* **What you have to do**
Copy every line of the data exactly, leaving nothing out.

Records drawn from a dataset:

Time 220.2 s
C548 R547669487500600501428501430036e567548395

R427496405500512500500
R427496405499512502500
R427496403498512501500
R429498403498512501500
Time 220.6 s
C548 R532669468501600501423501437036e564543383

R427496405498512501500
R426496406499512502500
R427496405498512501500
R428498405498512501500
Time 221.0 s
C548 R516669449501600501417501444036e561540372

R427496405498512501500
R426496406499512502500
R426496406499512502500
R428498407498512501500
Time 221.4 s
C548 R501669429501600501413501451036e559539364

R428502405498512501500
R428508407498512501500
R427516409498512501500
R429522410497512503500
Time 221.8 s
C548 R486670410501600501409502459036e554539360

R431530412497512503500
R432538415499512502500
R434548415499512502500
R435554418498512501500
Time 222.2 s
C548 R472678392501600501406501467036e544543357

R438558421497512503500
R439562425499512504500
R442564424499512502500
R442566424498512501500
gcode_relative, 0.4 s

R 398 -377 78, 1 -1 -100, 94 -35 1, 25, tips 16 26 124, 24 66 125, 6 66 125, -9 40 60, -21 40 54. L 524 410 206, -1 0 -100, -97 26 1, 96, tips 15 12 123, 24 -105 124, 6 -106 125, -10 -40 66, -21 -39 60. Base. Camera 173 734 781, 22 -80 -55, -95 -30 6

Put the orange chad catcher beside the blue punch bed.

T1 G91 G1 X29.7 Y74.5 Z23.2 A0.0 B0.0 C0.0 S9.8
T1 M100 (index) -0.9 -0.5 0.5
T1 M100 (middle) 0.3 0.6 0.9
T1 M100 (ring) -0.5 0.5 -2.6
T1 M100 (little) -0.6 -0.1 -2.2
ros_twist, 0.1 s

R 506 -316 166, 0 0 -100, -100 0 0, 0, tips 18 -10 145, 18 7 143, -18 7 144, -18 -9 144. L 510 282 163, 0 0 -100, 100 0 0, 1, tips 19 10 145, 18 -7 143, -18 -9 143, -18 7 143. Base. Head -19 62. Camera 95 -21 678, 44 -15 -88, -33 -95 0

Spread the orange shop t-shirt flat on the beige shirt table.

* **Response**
Time 220.2 s
C548 R547669487500600501428501430036e567548395

R427496405500512500500
R427496405499512502500
R427496403498512501500
R429498403498512501500
Time 220.6 s
C548 R532669468501600501423501437036e564543383

R427496405498512501500
R426496406499512502500
R427496405498512501500
R428498405498512501500
Time 221.0 s
C548 R516669449501600501417501444036e561540372

R427496405498512501500
R426496406499512502500
R426496406499512502500
R428498407498512501500
Time 221.4 s
C548 R501669429501600501413501451036e559539364

R428502405498512501500
R428508407498512501500
R427516409498512501500
R429522410497512503500
Time 221.8 s
C548 R486670410501600501409502459036e554539360

R431530412497512503500
R432538415499512502500
R434548415499512502500
R435554418498512501500
Time 222.2 s
C548 R472678392501600501406501467036e544543357

R438558421497512503500
R439562425499512504500
R442564424499512502500
R442566424498512501500
gcode_relative, 0.4 s

R 398 -377 78, 1 -1 -100, 94 -35 1, 25, tips 16 26 124, 24 66 125, 6 66 125, -9 40 60, -21 40 54. L 524 410 206, -1 0 -100, -97 26 1, 96, tips 15 12 123, 24 -105 124, 6 -106 125, -10 -40 66, -21 -39 60. Base. Camera 173 734 781, 22 -80 -55, -95 -30 6

Put the orange chad catcher beside the blue punch bed.

T1 G91 G1 X29.7 Y74.5 Z23.2 A0.0 B0.0 C0.0 S9.8
T1 M100 (index) -0.9 -0.5 0.5
T1 M100 (middle) 0.3 0.6 0.9
T1 M100 (ring) -0.5 0.5 -2.6
T1 M100 (little) -0.6 -0.1 -2.2
ros_twist, 0.1 s

R 506 -316 166, 0 0 -100, -100 0 0, 0, tips 18 -10 145, 18 7 143, -18 7 144, -18 -9 144. L 510 282 163, 0 0 -100, 100 0 0, 1, tips 19 10 145, 18 -7 143, -18 -9 143, -18 7 143. Base. Head -19 62. Camera 95 -21 678, 44 -15 -88, -33 -95 0

Spread the orange shop t-shirt flat on the beige shirt table.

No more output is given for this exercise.